Ingestion Code Generation
We can provide our credentials here in this step if we plan on using PyIngest to load our data. This will inject our credentials into the generated YAML file. If we leave the credential fields blank, then we can just fill in the blanks in the generated YAML file later.
gen = PyIngestConfigGenerator(data_model=gdm.current_model,
username=os.environ.get("NEO4J_USERNAME"),
password=os.environ.get("NEO4J_PASSWORD"),
uri=os.environ.get("NEO4J_URI"),
database=os.environ.get("NEO4J_DATABASE"),
file_directory=data_directory, source_name="countries.csv")
pyingest_yaml = gen.generate_config_string()
print(pyingest_yaml)
server_uri: bolt://localhost:7687
admin_user: neo4j
admin_pass: password
database: neo4j
basepath: ./
pre_ingest:
- CREATE CONSTRAINT country_id IF NOT EXISTS FOR (n:Country) REQUIRE n.id IS UNIQUE;
- CREATE CONSTRAINT region_name IF NOT EXISTS FOR (n:Region) REQUIRE n.name IS UNIQUE;
- CREATE CONSTRAINT subregion_name IF NOT EXISTS FOR (n:Subregion) REQUIRE n.name IS UNIQUE;
- CREATE CONSTRAINT currency_name IF NOT EXISTS FOR (n:Currency) REQUIRE n.name IS UNIQUE;
- CREATE CONSTRAINT timezone_name IF NOT EXISTS FOR (n:Timezone) REQUIRE n.name IS UNIQUE;
- CREATE CONSTRAINT capital_name IF NOT EXISTS FOR (n:Capital) REQUIRE n.name IS UNIQUE;
files:
- chunk_size: 100
cql: |-
WITH $dict.rows AS rows
UNWIND rows AS row
MERGE (n:Country {id: toIntegerOrNull(row.id)})
SET n.name = row.name, n.phoneCode = toIntegerOrNull(row.phone_code), n.latitude = toFloatOrNull(row.latitude), n.longitude = toFloatOrNull(row.longitude)
url: $BASE/../../../data/countries/countries.csv
- chunk_size: 100
cql: |
WITH $dict.rows AS rows
UNWIND rows AS row
MERGE (n:Region {name: row.region})
url: $BASE/../../../data/countries/countries.csv
- chunk_size: 100
cql: |
WITH $dict.rows AS rows
UNWIND rows AS row
MERGE (n:Subregion {name: row.subregion})

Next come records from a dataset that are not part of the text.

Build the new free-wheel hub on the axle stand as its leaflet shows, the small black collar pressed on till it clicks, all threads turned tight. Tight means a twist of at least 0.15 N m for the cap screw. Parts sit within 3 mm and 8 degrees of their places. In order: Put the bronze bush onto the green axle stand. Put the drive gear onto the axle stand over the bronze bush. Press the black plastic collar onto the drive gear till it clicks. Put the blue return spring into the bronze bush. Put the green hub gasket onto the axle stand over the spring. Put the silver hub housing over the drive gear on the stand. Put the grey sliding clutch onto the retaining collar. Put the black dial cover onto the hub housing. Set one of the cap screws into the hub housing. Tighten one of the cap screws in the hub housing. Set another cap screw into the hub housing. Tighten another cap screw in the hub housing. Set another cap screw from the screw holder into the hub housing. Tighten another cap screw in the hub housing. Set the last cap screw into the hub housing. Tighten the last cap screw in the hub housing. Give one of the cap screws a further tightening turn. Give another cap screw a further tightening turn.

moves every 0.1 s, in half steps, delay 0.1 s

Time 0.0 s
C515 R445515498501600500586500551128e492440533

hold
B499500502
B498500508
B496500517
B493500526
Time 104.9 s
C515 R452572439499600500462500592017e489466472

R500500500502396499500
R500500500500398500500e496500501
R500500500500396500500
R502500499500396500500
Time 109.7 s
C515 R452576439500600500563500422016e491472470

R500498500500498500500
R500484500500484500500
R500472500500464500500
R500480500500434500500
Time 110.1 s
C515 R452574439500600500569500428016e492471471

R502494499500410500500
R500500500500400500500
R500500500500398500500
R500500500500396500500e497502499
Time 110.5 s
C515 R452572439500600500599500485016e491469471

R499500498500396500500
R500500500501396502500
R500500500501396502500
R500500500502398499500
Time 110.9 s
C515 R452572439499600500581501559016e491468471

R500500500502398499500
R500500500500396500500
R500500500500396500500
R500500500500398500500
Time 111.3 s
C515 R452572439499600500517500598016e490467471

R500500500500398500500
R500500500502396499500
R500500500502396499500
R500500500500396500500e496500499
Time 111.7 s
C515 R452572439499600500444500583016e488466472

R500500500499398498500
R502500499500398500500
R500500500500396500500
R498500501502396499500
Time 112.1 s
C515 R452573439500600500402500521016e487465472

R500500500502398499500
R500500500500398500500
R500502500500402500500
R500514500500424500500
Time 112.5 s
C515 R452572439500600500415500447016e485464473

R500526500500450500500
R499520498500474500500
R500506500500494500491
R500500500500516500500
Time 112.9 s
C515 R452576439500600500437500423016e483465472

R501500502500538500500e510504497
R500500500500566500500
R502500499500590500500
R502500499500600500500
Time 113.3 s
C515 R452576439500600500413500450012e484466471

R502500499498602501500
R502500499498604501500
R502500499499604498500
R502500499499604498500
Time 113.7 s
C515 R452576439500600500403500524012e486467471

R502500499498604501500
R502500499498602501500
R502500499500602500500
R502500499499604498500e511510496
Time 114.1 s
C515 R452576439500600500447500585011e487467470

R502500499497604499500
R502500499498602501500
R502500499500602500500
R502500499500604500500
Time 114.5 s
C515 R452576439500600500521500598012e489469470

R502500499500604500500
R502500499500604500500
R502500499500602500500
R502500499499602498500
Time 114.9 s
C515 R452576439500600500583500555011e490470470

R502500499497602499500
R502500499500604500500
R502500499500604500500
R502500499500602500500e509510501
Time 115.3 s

url: $BASE/../../../data/countries/countries.csv
- chunk_size: 100
cql: |
WITH $dict.rows AS rows
UNWIND rows AS row
MERGE (n:Currency {name: row.currency_name})
url: $BASE/../../../data/countries/countries.csv
- chunk_size: 100
cql: |
WITH $dict.rows AS rows
UNWIND rows AS row
MERGE (n:Timezone {name: row.timezones})
url: $BASE/../../../data/countries/countries.csv
- chunk_size: 100
cql: |
WITH $dict.rows AS rows
UNWIND rows AS row
MERGE (n:Capital {name: row.capital})
url: $BASE/../../../data/countries/countries.csv
- chunk_size: 100
cql: |
WITH $dict.rows AS rows
UNWIND rows as row
MATCH (source:Country {id: toIntegerOrNull(row.id)})
MATCH (target:Region {name: row.region})
MERGE (source)-[n:LOCATED_IN]->(target)
url: $BASE/../../../data/countries/countries.csv
- chunk_size: 100
cql: |
WITH $dict.rows AS rows
UNWIND rows as row
MATCH (source:Country {id: toIntegerOrNull(row.id)})
MATCH (target:Subregion {name: row.subregion})
MERGE (source)-[n:PART_OF]->(target)
url: $BASE/../../../data/countries/countries.csv
- chunk_size: 100
cql: |
WITH $dict.rows AS rows
UNWIND rows as row
MATCH (source:Country {id: toIntegerOrNull(row.id)})
MATCH (target:Currency {name: row.currency_name})
MERGE (source)-[n:USES]->(target)
url: $BASE/../../../data/countries/countries.csv
- chunk_size: 100
cql: |
WITH $dict.rows AS rows
UNWIND rows as row
MATCH (source:Country {id: toIntegerOrNull(row.id)})
MATCH (target:Timezone {name: row.timezones})
MERGE (source)-[n:SHARES_TIMEZONE_WITH]->(target)
url: $BASE/../../../data/countries/countries.csv
- chunk_size: 100
cql: |
WITH $dict.rows AS rows
UNWIND rows as row
MATCH (source:Region {name: row.region})
MATCH (target:Subregion {name: row.subregion})
MERGE (source)-[n:HAS_SUBREGION]->(target)
url: $BASE/../../../data/countries/countries.csv
- chunk_size: 100
cql: |
WITH $dict.rows AS rows
UNWIND rows as row
MATCH (source:Country {id: toIntegerOrNull(row.id)})
MATCH (target:Capital {name: row.capital})
MERGE (source)-[n:HAS_CAPITAL]->(target)
url: $BASE/../../../data/countries/countries.csv
Ingest Data
We can use the generated yaml string above to orchestrate the data loading via a Runway’s PyIngest function. First let’s confirm our connection though.
test_database_connection(credentials={"username": os.environ.get("NEO4J_USERNAME"),
"password": os.environ.get("NEO4J_PASSWORD"),
"uri": os.environ.get("NEO4J_URI")})
{'valid': True, 'message': 'Connection and Auth Verified!'}
PyIngest(config=pyingest_yaml, verbose=False)
If we check our database we can see that we’ve ingested our CSV according to the data model we’ve created!